Date: Sat, 20 Feb 1999 21:03:22 -0800
From: Bruce Martin <stwmt@pacifier.com>

Saturday February 20 2:29 PM ET

Ship Boarded In Colombia Protest Against Gene Crop
BOGOTA (Reuters) - Environmental activists briefly boarded a ship carrying
genetically-modified U.S. corn, also known as maize, in Colombia Saturday as
part of a protest campaign against so-called ``Frankenstein'' foods.

Environmental group Greenpeace said five members from Argentina, New
Zealand, Australia and Colombia used jet skis to reach the cargo ship
Abydos, which was traveling from New Orleans, shortly before it docked at
Colombia's Caribbean port of Santa Marta.

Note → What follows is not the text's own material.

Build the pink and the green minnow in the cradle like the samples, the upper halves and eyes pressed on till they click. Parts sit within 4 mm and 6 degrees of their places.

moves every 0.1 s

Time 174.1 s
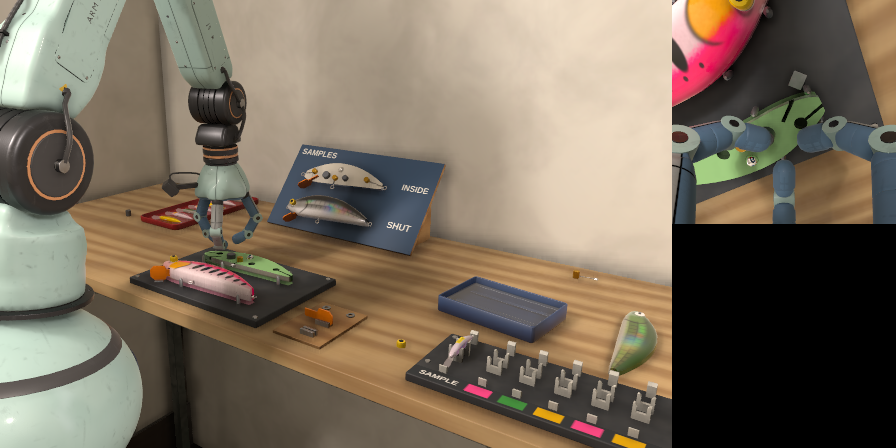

Shore-based protester Isabelle Meister of Switzerland said the group spoke
briefly with the ship's captain to complain against the lack of import and
export controls on genetically modified foods. The protesters then left the
ship.

Media in Britain, where a debate is raging on such foods, have dubbed the
crops ``Frankenstein'' food in a reference to the fictional mutant monster

``We're protesting against transgenic crops being dumped on these countries
without them even being told,'' Meister told Reuters in a phone interview.
``This was a peaceful protest to draw attention to the issue.''

Scores of other demonstrators in the port unfurled banners saying ``No
genetic imperialism.''

Meister said she did not know how large the U.S. cargo was but said Colombia
has imported more than 1.6 million tons of U.S. corn between March 1998 and
January 1999, about 20 percent of which was genetically-modified.

The protest came as the United Nations held a week-long conference on
genetically-modified foods in the nearby Colombian resort of Cartagena.

More than 500 delegates from 150 countries are trying to hammer out a
protocol that would establish strict guidelines for the import, export and
use of genetically-modified crops.

The biotechnology industry has pumped billions of dollars into engineering
new high-yield and disease-resistant strains of crops, especially corn, soy
and cotton, by mixing genes and DNA from other plants and even animals.

Critics say the crops could cause widespread environmental damage by
cross-pollinating with wild species and harm plants, insects and animals
right up the food chain. They fear food made with the crops could pose
health risks, for example by causing allergic reactions or resistance to
certain medicines.

Europe has led calls for strict controls on the movement and use of
genetically-modified food including compensation if the crops produce
dangerous side-effects.

In London, seven protesters were arrested last week after dumping
genetically modified U.S. soya beans at the prime minister's official
residence.

Biotechnology industry representatives, however, say the crops are safe and
will provide a means to feed the world's growing population using existing
farm land without encroaching on uncultivated areas.

The U.N. conference in Cartagena is due to end Tuesday when all the
countries involved are due to adopt a protocol.

U.N. officials concede, however, that talks have been difficult and complex
as top grain exporters such as the United States, Canada, Australia and
Argentina battle against unwanted restrictions on exports.